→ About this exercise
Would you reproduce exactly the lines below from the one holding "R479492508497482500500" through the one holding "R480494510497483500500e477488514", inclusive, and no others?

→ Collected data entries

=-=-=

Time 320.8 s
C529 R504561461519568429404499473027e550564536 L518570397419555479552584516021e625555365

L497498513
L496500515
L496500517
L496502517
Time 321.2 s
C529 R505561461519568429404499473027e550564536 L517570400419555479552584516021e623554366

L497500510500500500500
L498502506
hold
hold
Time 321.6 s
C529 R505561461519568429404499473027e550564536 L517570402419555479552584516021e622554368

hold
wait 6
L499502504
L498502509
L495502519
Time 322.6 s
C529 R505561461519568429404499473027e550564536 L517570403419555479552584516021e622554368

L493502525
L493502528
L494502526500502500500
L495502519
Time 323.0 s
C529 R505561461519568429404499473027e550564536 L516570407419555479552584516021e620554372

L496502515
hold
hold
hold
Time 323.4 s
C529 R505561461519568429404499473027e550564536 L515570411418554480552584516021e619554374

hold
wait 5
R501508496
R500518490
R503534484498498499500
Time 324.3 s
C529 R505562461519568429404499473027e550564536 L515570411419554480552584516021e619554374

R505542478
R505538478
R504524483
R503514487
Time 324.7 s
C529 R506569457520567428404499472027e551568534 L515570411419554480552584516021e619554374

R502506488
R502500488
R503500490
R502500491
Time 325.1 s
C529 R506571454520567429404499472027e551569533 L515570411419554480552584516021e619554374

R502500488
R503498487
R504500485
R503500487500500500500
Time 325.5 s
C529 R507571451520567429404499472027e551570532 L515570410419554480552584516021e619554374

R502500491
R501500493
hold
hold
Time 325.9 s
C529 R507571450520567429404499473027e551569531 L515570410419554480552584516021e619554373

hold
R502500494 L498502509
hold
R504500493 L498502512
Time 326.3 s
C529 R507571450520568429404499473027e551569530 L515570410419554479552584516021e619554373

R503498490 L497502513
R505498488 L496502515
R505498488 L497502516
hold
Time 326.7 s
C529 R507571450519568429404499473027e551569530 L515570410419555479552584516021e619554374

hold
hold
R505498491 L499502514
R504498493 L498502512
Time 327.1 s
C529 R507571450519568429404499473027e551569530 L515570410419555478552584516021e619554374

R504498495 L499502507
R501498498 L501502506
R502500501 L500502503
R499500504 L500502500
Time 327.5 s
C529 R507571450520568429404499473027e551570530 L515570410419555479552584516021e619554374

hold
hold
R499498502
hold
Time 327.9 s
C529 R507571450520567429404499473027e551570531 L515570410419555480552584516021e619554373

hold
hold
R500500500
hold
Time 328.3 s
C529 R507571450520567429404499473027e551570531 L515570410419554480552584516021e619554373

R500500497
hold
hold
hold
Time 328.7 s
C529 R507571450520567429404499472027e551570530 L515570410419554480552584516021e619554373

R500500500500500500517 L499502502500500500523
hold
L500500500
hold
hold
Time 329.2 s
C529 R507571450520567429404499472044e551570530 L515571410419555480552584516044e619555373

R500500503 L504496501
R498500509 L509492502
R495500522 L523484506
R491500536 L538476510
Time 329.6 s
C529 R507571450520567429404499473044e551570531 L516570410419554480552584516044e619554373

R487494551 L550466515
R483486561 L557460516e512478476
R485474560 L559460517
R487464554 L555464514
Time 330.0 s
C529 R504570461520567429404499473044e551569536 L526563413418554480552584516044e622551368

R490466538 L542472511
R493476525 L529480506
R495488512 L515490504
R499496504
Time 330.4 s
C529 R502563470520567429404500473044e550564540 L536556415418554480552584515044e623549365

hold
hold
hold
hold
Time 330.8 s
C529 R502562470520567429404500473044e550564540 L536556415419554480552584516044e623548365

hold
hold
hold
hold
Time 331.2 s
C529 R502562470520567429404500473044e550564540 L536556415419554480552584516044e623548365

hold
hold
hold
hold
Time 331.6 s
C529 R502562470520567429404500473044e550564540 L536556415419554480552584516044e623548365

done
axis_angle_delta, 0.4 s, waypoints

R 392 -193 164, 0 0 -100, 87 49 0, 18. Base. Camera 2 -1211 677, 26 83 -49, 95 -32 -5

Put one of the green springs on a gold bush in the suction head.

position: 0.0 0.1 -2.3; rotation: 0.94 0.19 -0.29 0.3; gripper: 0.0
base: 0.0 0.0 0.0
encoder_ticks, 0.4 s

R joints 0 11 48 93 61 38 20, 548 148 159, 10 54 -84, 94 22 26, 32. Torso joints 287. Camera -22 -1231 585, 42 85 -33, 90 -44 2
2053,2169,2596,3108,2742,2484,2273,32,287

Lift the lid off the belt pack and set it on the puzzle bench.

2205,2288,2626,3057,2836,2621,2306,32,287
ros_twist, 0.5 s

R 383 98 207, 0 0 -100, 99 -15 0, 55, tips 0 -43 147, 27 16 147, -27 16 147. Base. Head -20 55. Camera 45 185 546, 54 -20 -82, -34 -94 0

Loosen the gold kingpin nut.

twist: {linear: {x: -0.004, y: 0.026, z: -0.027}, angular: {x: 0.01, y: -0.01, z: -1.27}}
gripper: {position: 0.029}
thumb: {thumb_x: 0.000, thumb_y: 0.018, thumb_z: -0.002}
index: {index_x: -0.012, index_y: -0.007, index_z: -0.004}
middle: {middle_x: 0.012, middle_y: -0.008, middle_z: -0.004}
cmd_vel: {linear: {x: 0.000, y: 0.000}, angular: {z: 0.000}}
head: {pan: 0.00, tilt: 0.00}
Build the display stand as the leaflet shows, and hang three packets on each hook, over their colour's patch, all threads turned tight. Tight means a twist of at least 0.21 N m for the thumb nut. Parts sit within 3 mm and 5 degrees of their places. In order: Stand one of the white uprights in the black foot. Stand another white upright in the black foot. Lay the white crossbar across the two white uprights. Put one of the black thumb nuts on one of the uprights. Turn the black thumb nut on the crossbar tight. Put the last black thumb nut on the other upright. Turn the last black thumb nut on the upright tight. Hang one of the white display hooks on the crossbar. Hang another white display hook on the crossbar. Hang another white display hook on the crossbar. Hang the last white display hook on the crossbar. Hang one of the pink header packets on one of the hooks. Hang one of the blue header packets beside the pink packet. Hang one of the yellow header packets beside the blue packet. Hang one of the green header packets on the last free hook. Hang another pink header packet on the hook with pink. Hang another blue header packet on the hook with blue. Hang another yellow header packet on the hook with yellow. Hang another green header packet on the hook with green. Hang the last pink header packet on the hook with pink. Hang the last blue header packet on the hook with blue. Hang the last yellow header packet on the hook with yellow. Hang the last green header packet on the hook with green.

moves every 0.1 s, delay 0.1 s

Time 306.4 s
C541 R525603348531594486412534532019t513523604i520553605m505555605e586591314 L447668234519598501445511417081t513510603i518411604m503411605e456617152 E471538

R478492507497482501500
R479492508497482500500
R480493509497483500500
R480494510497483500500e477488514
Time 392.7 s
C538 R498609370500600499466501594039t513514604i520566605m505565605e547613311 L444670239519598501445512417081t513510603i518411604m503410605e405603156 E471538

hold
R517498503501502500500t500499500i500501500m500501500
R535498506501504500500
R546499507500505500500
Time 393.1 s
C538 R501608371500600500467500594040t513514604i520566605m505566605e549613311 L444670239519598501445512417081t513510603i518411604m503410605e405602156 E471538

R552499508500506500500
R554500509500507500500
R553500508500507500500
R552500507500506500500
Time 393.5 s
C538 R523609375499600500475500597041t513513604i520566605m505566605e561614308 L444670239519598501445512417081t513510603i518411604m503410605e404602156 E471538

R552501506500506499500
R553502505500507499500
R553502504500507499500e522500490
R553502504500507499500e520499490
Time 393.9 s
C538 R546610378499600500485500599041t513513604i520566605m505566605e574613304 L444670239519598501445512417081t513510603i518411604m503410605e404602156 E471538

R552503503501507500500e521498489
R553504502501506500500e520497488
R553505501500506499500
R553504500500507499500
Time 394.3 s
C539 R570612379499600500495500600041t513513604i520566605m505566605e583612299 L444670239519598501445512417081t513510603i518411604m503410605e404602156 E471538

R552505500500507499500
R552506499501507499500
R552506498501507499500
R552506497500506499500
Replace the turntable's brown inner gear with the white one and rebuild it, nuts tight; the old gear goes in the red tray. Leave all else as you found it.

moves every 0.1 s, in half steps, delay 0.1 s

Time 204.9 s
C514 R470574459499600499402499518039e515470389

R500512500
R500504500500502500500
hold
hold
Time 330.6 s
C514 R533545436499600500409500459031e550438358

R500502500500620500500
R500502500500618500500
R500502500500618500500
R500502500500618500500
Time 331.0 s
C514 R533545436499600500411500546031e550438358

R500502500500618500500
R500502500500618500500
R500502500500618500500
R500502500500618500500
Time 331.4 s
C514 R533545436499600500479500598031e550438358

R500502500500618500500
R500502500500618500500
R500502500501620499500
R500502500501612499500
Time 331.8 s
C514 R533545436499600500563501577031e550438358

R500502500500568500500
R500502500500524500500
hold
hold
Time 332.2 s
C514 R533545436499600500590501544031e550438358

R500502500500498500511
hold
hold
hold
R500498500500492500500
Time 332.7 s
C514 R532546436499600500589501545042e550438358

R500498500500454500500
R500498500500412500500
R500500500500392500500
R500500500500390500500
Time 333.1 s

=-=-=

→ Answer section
R479492508497482500500
R480493509497483500500
R480494510497483500500e477488514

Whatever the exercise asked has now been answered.